The signal transmitted through the transmission interval 14 is received at the receiver 15, and by using the demodulator 16 and the decoder 17, a signal is obtained which is largely similar to the signal given from the signal source 10. This signal is routed from the output of the receiver 15 to the data terminal 18. The data terminal 18 may be, for example, a remote printer. At the receiver 15, the carrier phase is recovered to control the demodulator 16 on the carrier.

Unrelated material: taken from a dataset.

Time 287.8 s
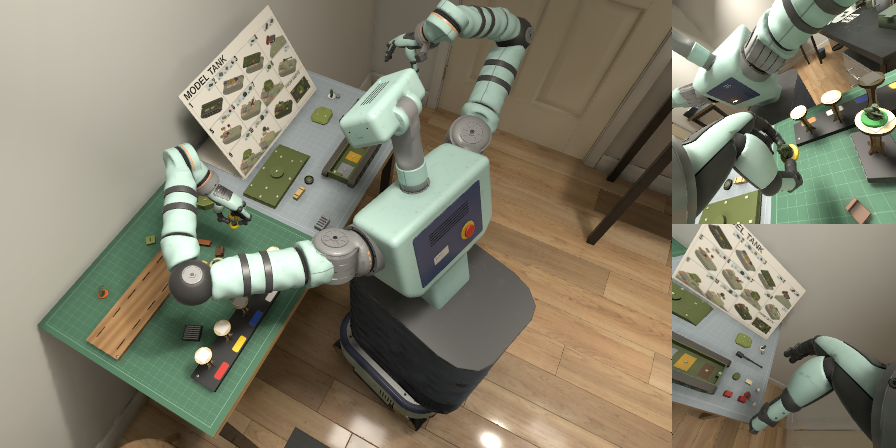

Figure 2 illustrates a few signals to explain the operation of the apparatus shown in Figure 1. The horizontal axis has time and the vertical axis has amplitude. A test signal is produced in the generator 19 and, in the position shown by the broken lines of the switch 11, it is fed to the transmitter 12. This test signal consists of a pulse train. These pulses can be even time functions or odd time functions. When the signal source 10 shown in Fig. 1 is to be output with frequency band-limited pulses that can be represented as even or odd time functions, it is generally appropriate to select the pulses of the test signal as even or odd time functions as well.

In the present embodiment, a test signal is used, the pulses A of which are odd time functions. These pulses are class IV partial-response pulses which successively receive two amplitude values A1 and A2 of equal absolute value. The pulses A follow each other at such a distance that they do not interfere with each other. Approximately ten to 100 such pulses A are required to set the phase of the carrier. In the modulator 13, the amplitude is modulated depending on the carrier test signal 5 57330 A and the corresponding signal is transmitted to the demodulator 16 via the transmission interval 14. At a non-zero carrier phase current. he exhibits a linear combination of pulses A in the east modulator 16 and Hilbert-transformed pulses for it.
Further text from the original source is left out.